Greek fires rage unabated for a week

ATHENS - Greek firefighters struggled on Friday to contain scores of blazes stretching nationwide -- the largest fires in the European Union this year.

The biggest fire front was in the Evros region close to the Turkish border, near the northern port city of Alexandroupoli, where a mega blaze that erupted on Saturday raged untamed.

"Unfortunately Evros is the most active part of all the fronts we are facing at the moment and perhaps the most difficult section that we will face today," fire department spokesman Yiannis Artopios told state television ERT on Friday.

The fire was consuming the Dadia forest, one of the major areas in Europe for birds of prey. 

The Alexandroupoli wildfires are now the largest in the EU on record for 2023 and the second largest since 2000, according to the bloc. 

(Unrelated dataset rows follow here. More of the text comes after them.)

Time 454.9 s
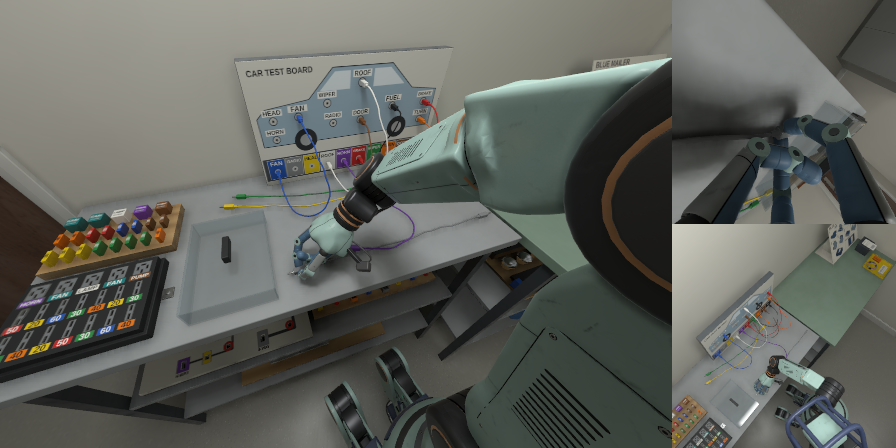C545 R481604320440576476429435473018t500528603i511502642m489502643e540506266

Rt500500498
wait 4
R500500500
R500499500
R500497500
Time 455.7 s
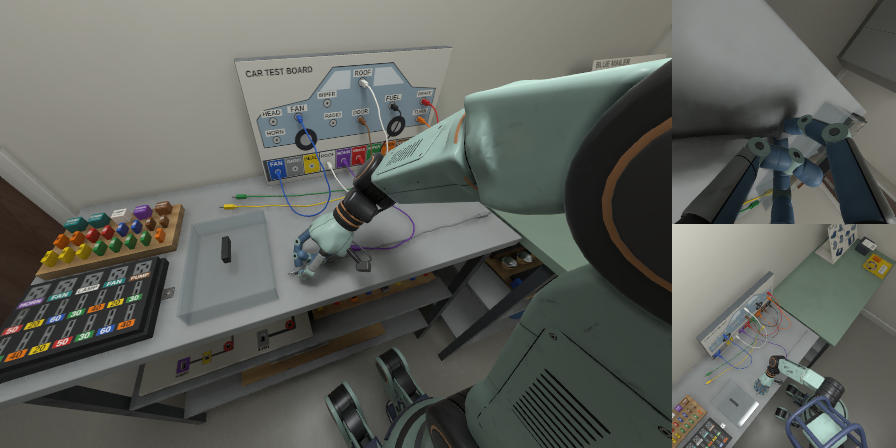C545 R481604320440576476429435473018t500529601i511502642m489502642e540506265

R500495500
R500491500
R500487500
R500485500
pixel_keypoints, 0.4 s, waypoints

The bodies of 19 people believed to be migrants, two of them children, were found in the area this week.  

"At the moment there is no big active front on Mount Parnitha," near Athens, Artopios said. 

A third large fire was still blazing in Boeotia, north of Athens, but the conditions were improved. 

A shepherd lost his life in the fires in this area on Monday. 

Authorities blamed arsonists for the multiple fronts that have emerged simultaneously in the country during the past few days. 

Artopios said investigations into the arsons now involve thed national intelligence service and the fire prevention department. 

A very high fire risk is forecast on Friday for central Greece and Athens. 

Fires had scorched more than 120,000 hectares (nearly 30,000 acres) of land across Greece in 2023 until Wednesday, according to estimates from the National Observatory. 

This year's burned land area is three times larger than the average annually since 2006, according to the European Observatory of Forest Fires.